Bereaved, Rudy understandably lingered at Josef’s bedside. He had not forgotten his wife, but grief immobil
ized him.
Five minutes later, he received word from a nurse that Maddy had experienced a crisis in her labor and that he must go at once to her side.
Alarmed by the prospect of losing his father and his wife in the same hour, Dad fled the intensive care unit.
As he tells it, the halls of our modest county hospital had become a white labyrinth, and at least twice he made wrong turns. Too impatient to wait for the elevator, he raced down the stairs from the third floor to the ground level before realizing that he’d passed the second floor, on which the maternity ward was located.
Dad arrived in the expectant-fathers’ waiting lounge to the crack of a pistol as Konrad Beezo shot his wife’s doctor.
For an instant, Dad thought Beezo had used a clown gun, some trick firearm that squirted red ink. The doctor dropped to the floor, however, not with comic flair but with hideous finality, and the smell of blood plumed thick, too real.
Beezo turned to Dad and raised the pistol.
In spite of the rumpled porkpie hat and the short-sleeved coat and the bright patch on the seat of his pants, in spite of the white greasepaint and the rouged cheeks, nothing about Konrad Beezo was clownish at that moment. His eyes were those of a jungle cat, and it was easy to imagine that the teeth bared in his snarl were tiger fangs. He loomed, the embodiment of murderous dementia, demonic.

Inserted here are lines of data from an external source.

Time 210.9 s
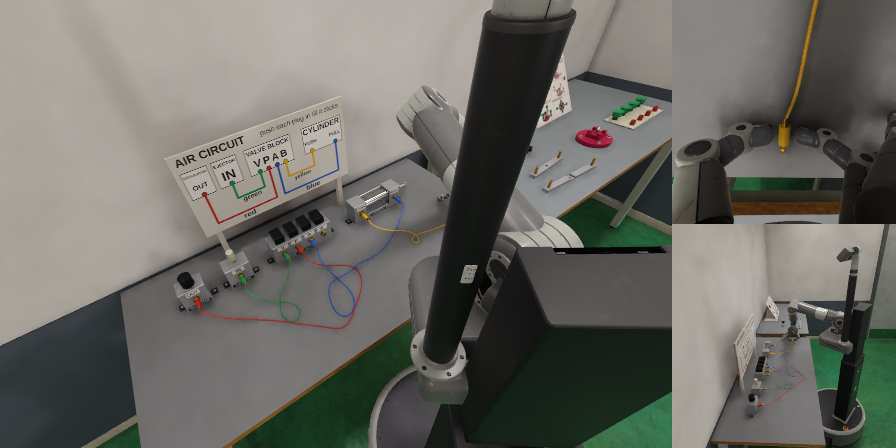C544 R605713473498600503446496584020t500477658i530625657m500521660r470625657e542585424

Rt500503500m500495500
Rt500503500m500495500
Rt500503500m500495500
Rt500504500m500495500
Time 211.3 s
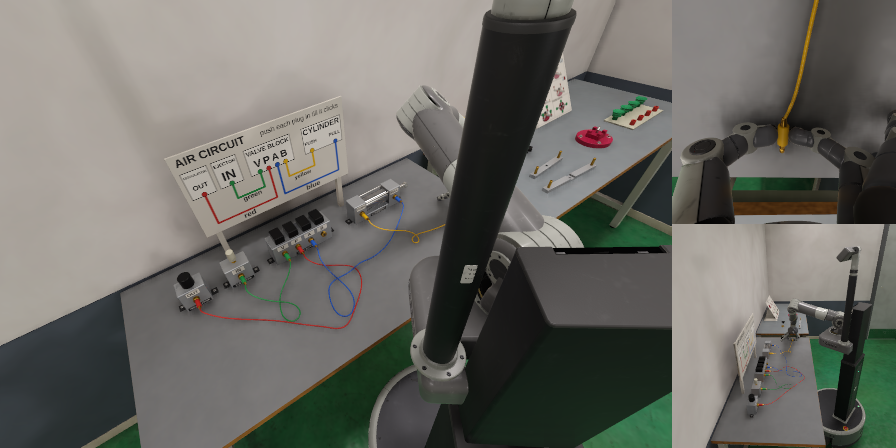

Dad thought that he, too, would be shot, but Beezo said, “Stay out of my way, Rudy Tock. I have no quarrel with you. You’re not an aerialist.”
Beezo shouldered through the door between the lounge and the maternity ward, slammed it shut behind him.
Dad knelt beside the doctor—and discovered that a breath of life remained in him. The wounded man tried to speak, could not. Blood had pooled in his throat, and he gagged.
Gently elevating the physician’s head, shoving old magazines under it to brace the man at an angle that allowed him to breathe, Dad shouted for help as the swelling storm rocked the night with doomsday peals of thunder.
Dr. Ferris MacDonald had been Maddy’s physician. He had also been called upon to treat Natalie Beezo when, unexpectedly, she had been brought to the hospital in labor.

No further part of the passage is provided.